Object.toString, toHash, opCmp, opEquals
Quirin Schroll
qs.il.paperinik at gmail.com
Wed Jun 5 17:42:20 UTC 2024
On Friday, 26 April 2024 at 18:28:00 UTC, Per Nordlöw wrote:
> On Thursday, 25 April 2024 at 23:06:27 UTC, Walter Bright wrote:
>> The prototypes are:
>>
>> ```
>> string toString();
>> size_t toHash() @trusted nothrow;
>> int opCmp(Object o);
>> bool opEquals(Object o);
>> ```
>>
>> which long predated `const`. The trouble is, they should be:
>
> Shouldn't some or all of them be qualified as scope aswell?

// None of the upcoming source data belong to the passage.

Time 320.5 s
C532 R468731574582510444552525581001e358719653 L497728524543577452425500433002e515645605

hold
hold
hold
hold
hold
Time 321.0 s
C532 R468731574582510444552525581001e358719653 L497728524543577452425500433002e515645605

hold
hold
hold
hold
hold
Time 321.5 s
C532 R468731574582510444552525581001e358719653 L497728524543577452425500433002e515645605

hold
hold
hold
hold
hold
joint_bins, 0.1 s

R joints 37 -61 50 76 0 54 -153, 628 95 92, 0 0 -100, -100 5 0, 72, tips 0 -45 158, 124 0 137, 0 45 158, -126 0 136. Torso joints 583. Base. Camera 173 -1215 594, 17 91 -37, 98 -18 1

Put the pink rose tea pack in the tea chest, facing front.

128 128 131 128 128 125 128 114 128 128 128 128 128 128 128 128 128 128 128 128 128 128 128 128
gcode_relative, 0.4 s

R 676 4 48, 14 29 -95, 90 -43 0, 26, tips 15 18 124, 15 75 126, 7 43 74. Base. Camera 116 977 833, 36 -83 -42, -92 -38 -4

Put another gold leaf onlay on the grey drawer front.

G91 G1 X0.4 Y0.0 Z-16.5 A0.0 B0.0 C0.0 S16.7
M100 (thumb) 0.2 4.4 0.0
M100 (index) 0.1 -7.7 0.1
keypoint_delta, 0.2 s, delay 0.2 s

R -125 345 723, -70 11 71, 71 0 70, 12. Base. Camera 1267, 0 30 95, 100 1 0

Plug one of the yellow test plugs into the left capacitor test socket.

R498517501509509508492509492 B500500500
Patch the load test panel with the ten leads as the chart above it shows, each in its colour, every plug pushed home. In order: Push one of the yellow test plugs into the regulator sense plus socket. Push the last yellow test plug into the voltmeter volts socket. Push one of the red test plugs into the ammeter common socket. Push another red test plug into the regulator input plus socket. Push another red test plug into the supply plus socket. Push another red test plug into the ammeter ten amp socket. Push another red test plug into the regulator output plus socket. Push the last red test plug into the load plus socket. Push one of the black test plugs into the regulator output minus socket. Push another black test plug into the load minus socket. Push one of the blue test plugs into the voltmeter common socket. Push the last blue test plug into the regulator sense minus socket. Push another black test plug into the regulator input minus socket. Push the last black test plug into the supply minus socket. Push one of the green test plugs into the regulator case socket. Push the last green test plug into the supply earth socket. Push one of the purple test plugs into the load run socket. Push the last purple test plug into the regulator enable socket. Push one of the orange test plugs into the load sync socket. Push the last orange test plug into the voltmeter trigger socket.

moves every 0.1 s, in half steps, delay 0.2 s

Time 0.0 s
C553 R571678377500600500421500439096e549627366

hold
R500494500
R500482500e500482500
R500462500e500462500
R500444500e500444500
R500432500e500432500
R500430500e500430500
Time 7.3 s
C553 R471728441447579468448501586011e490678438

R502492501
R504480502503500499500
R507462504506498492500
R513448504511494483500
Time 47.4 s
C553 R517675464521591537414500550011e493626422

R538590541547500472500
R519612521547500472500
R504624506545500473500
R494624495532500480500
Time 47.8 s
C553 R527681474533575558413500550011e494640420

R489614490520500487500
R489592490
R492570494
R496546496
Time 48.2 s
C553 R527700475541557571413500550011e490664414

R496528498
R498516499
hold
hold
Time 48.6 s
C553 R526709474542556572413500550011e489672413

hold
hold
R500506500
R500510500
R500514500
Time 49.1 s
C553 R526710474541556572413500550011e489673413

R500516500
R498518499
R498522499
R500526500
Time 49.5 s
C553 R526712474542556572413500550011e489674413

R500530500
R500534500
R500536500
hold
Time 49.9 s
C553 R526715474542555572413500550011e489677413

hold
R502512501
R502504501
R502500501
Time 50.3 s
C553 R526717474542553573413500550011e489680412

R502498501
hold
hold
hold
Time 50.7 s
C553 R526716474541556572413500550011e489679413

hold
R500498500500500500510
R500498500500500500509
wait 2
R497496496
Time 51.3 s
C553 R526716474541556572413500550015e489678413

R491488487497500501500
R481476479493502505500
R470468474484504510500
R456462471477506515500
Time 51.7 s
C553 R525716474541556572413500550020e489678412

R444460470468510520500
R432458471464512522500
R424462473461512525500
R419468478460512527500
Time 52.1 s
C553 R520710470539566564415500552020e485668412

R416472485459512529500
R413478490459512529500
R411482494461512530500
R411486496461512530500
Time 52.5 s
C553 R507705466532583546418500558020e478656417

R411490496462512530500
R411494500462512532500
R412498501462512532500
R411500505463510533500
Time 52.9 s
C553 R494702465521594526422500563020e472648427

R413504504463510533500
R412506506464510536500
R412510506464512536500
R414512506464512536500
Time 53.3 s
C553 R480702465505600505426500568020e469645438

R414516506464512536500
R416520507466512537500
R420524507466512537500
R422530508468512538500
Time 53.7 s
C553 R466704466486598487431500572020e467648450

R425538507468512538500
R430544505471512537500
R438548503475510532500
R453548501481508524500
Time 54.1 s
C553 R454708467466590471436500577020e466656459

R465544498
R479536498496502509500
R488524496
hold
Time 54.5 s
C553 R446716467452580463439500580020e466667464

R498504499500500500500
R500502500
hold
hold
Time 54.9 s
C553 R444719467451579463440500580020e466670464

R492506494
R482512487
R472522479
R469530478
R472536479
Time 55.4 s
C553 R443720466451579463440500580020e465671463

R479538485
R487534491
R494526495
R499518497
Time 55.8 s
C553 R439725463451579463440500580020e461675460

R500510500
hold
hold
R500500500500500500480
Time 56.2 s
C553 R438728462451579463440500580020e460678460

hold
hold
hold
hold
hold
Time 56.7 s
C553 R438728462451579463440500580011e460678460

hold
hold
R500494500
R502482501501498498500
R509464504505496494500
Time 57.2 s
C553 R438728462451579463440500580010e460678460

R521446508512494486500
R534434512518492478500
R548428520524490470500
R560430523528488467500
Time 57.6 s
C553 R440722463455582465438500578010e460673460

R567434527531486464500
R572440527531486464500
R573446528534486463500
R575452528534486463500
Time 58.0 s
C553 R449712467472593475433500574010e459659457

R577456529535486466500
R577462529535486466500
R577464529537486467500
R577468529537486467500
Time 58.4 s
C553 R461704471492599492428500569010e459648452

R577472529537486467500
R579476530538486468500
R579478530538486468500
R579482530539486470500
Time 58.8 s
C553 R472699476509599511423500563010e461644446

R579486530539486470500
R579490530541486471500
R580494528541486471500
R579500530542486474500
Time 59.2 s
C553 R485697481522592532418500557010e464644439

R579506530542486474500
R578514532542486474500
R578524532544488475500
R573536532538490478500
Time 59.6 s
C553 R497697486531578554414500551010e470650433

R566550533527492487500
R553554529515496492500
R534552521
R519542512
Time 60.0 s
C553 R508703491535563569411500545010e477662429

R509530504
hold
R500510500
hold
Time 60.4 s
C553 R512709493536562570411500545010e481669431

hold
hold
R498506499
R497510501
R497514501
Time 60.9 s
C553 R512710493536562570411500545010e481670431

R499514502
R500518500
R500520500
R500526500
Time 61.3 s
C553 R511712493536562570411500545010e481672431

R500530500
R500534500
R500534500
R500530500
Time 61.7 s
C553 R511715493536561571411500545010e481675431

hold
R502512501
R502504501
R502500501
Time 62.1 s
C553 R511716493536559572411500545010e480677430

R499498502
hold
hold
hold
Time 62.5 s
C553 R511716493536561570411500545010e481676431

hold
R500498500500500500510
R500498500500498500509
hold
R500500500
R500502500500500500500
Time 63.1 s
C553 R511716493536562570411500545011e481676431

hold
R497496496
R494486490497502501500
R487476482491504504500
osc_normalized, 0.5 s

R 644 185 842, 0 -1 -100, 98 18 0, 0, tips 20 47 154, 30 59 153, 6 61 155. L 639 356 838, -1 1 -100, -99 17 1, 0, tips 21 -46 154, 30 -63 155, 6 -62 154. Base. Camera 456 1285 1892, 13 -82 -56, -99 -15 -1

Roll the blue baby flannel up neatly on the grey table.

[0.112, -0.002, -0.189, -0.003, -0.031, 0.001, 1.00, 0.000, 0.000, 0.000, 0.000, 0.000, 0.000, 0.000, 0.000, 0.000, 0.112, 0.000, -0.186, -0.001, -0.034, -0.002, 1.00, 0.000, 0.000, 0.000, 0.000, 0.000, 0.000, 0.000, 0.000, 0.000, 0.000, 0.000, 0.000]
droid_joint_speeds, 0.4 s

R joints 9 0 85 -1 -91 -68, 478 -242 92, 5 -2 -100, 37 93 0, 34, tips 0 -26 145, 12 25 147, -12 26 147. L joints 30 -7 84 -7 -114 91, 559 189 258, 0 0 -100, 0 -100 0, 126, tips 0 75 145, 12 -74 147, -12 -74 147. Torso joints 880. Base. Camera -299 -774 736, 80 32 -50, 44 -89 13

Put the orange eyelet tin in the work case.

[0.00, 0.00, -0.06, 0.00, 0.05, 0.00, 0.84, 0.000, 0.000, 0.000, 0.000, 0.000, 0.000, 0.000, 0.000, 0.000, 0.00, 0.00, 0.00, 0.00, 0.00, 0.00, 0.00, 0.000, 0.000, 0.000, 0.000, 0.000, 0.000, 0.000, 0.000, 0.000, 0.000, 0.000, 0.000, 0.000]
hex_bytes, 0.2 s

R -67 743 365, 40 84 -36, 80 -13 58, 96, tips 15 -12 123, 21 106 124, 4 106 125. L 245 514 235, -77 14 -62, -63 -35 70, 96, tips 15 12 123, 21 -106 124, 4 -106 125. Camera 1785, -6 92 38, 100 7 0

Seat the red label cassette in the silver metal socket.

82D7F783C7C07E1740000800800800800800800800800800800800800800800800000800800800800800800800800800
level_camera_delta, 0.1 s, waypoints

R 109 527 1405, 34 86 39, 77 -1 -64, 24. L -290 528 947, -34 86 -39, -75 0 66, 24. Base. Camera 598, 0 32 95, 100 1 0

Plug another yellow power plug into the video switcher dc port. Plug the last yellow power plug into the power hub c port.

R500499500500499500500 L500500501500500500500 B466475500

Being cheeky, if a class doesn’t have the following, you must
explain yourself in code review:
```d
string toString() const scope pure nothrow;
size_t toHash() const scope pure nothrow @nogc;
int opCmp(const scope Object o) const scope pure nothrow @nogc;
bool opEquals(const scope Object o) const scope pure nothrow
@nogc;
```
IMO, this is an all-or-nothing game. Either expect everything
that’s reasonable or nothing. And the fact of the matter is, when
you ask, “why would it mutate?” you must also ask, “why would it:
keep a reference around, mutate global state, allocate memory
(except for `toString`), or throw exceptions?” because doing any
of those would be unorthodox.
However, I’m with Timon here, that those shouldn’t be forced onto
the user. Ideally, `Object` is empty (devoid of any functions)
and there is an optional-to-inherit-from class or a mixin
template that adds all those functions with some default
implementation which is `@safe`, too.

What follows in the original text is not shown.